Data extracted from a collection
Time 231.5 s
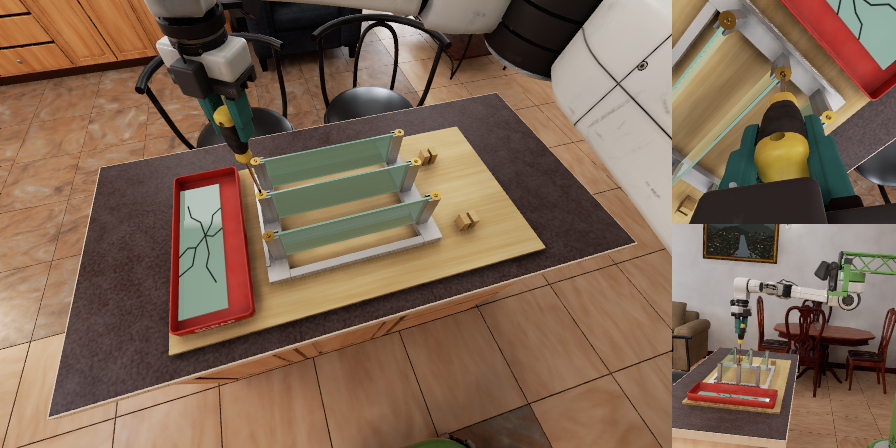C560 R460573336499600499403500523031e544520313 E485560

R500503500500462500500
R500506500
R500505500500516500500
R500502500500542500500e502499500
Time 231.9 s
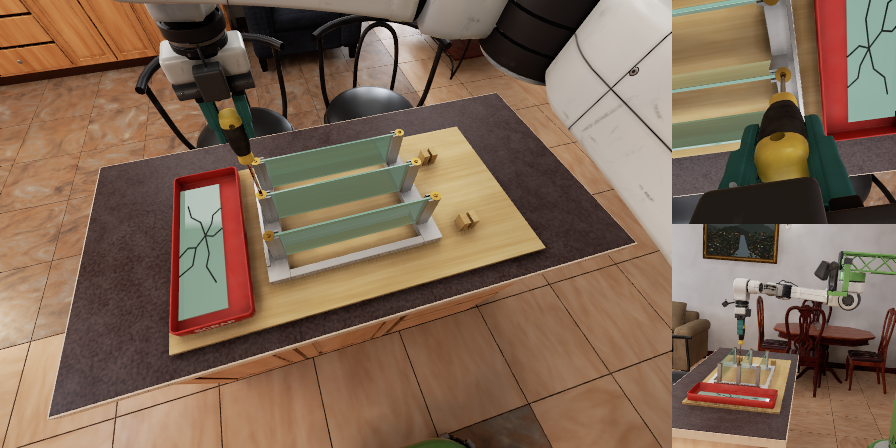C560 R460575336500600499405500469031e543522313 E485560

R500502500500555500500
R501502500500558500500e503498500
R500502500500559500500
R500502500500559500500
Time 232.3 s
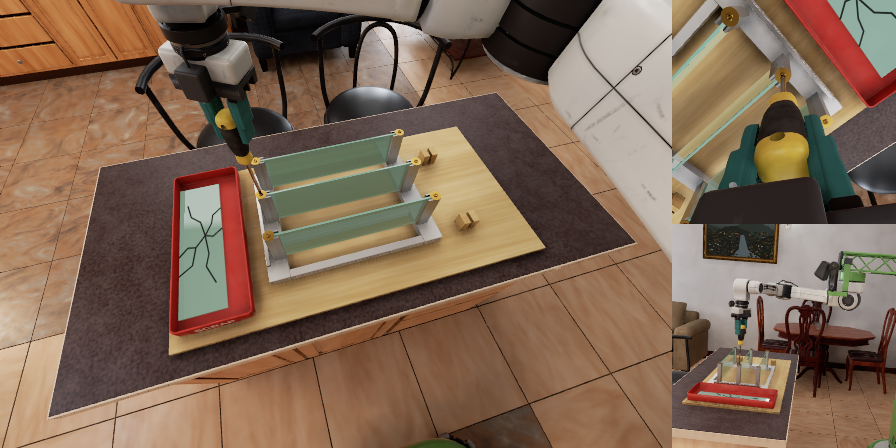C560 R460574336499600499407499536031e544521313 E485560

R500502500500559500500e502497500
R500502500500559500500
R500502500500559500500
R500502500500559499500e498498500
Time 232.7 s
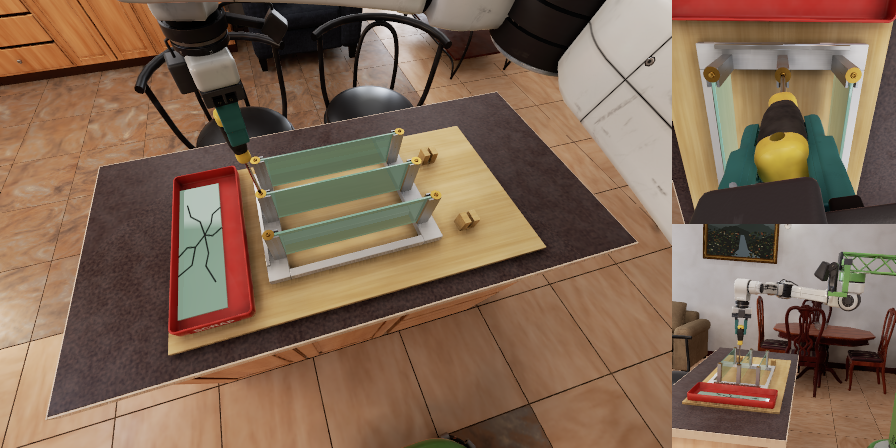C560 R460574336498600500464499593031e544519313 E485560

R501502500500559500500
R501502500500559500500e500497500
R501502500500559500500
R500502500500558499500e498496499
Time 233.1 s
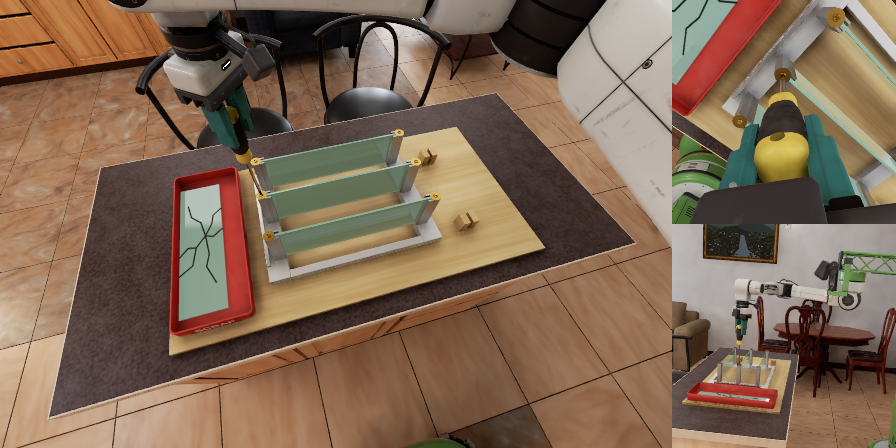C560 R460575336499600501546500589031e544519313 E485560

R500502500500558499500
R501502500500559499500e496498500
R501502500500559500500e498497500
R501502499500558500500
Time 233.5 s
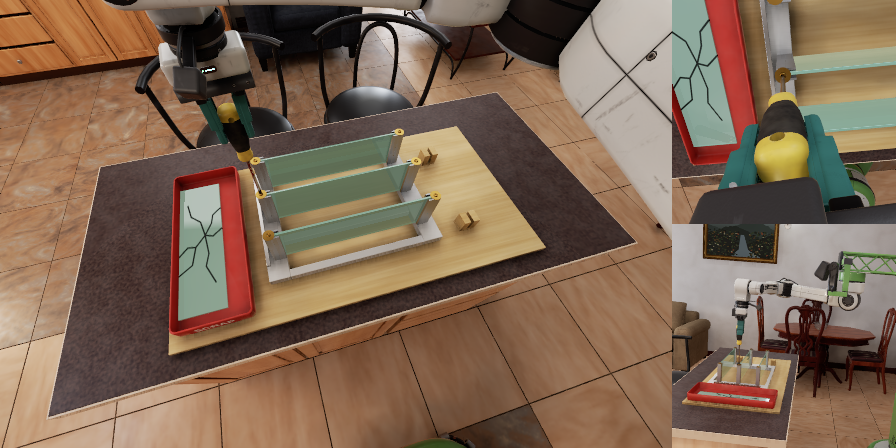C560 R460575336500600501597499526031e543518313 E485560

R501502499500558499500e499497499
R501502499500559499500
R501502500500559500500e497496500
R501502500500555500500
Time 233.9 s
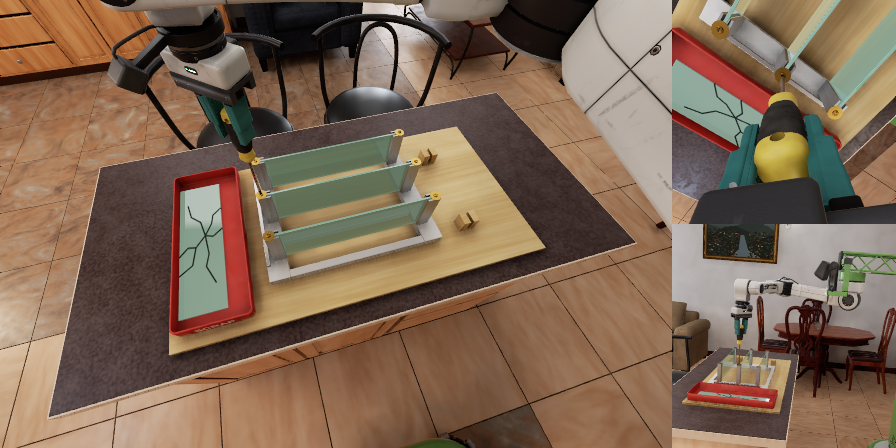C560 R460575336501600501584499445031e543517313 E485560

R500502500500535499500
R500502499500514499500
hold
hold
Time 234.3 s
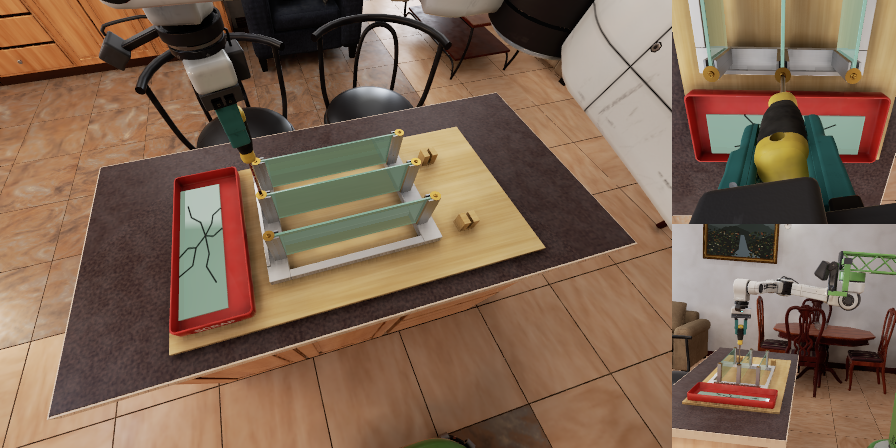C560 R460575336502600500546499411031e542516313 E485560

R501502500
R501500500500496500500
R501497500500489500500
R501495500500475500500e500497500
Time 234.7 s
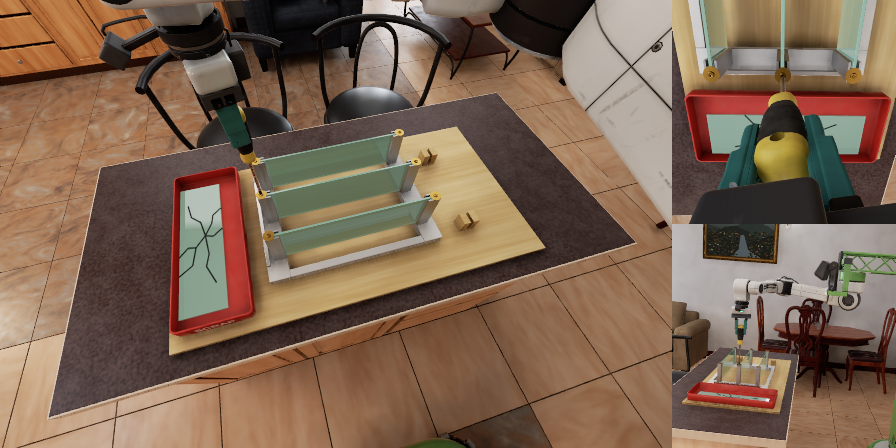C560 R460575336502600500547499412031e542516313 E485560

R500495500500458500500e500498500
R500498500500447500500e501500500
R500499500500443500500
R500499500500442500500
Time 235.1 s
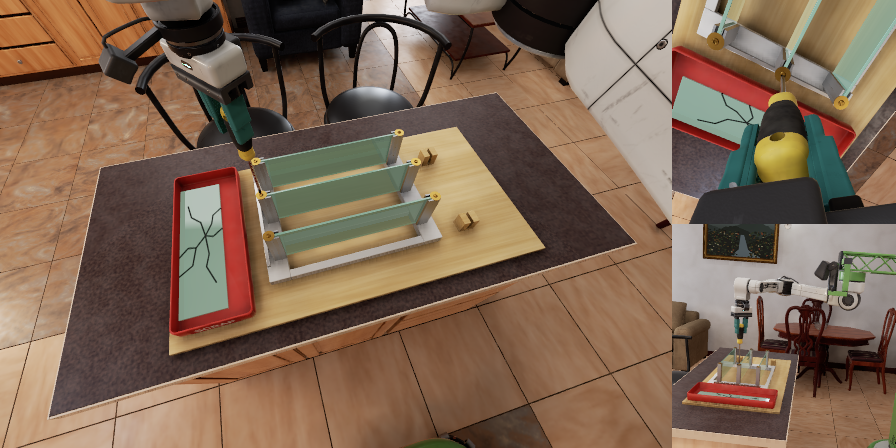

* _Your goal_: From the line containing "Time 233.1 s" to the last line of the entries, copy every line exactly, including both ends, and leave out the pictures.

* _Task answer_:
Time 233.1 s
C560 R460575336499600501546500589031e544519313 E485560

R500502500500558499500
R501502500500559499500e496498500
R501502500500559500500e498497500
R501502499500558500500
Time 233.5 s
C560 R460575336500600501597499526031e543518313 E485560

R501502499500558499500e499497499
R501502499500559499500
R501502500500559500500e497496500
R501502500500555500500
Time 233.9 s
C560 R460575336501600501584499445031e543517313 E485560

R500502500500535499500
R500502499500514499500
hold
hold
Time 234.3 s
C560 R460575336502600500546499411031e542516313 E485560

R501502500
R501500500500496500500
R501497500500489500500
R501495500500475500500e500497500
Time 234.7 s
C560 R460575336502600500547499412031e542516313 E485560

R500495500500458500500e500498500
R500498500500447500500e501500500
R500499500500443500500
R500499500500442500500
Time 235.1 s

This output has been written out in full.